At 4 months old, Pompe mice had abnormal step positions, a greater distance between the two hind paws, and more footprints outside of a recognized pattern. At four and eight months, the paw print position — the distance between the back paw and the previously placed front paw — was increased on both sides of the body.

Muscle spindle function was assessed using electrophysiological analysis, which detected the electrical signals of sensory nerves connected to a lower limb muscle. Tissue from all controls, 4-month-old Pompe mice, and about 70% of 8-month-old mice responded to a muscle stretch with an increased signal frequency.
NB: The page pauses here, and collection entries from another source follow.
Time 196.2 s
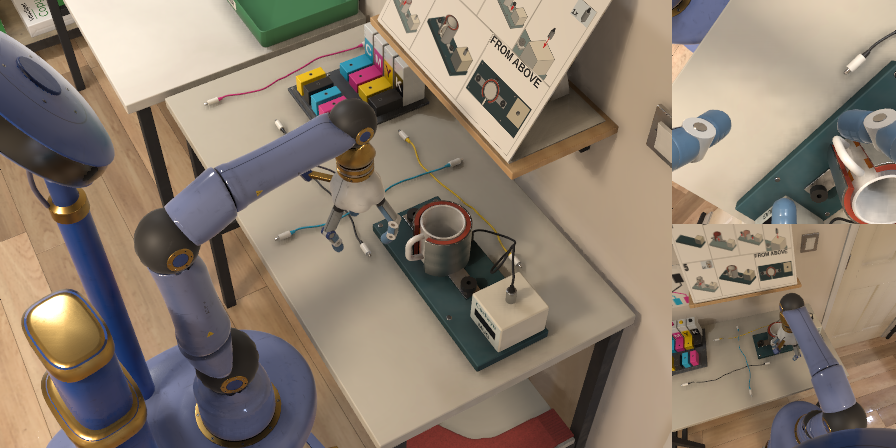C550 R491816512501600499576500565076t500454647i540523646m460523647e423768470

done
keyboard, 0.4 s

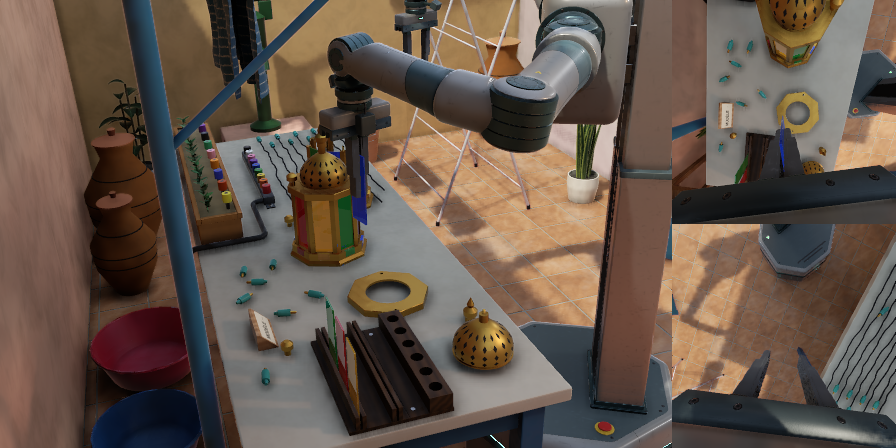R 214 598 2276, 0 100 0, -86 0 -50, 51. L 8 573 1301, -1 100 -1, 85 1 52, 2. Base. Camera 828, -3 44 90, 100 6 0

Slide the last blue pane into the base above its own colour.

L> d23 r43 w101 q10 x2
However, the response frequencies to different muscle stretches were significantly lower in Pompe mice of both ages. Frequency responses over time during all stretches also were lower in Pompe mice, demonstrating “impaired sensitivity of the dynamic [moving] and static [not moving] component of the stretch response,” the team wrote.

Overall, sensitivity to the muscle stretch was markedly reduced in Pompe mice at both ages and entirely insensitive to stretch movement in about 30% of the older mice.

Muscle tissue examination detected progressive structural degeneration of muscle spindles and reduced numbers in Pompe mice. Sensory nerves also were withdrawn from the muscle spindle and showed damage.

Autophagy disrupted

Because the GAA enzyme is located in lysosomes, the cell’s recycling centers, its deficiency, and the subsequent buildup of glycogen, disrupt the entire recycling process called autophagy. Experiments confirmed an increase in the number and size of lysosomes in muscle spindles from the older Pompe mice.

At the same time, there was a buildup of autophagosomes — tiny sacs that deliver cellular waste to lysosomes to be recycled — suggesting that “abnormal autophagy might contribute to the severe degenerative processes of the muscle spindles,” the team noted.

“These results demonstrate a structural and functional degeneration of muscle spindles and an altered motor coordination in [Pompe] mice,” the researchers wrote. “Similar changes could contribute to the impaired motor coordination in patients living with Pompe disease.”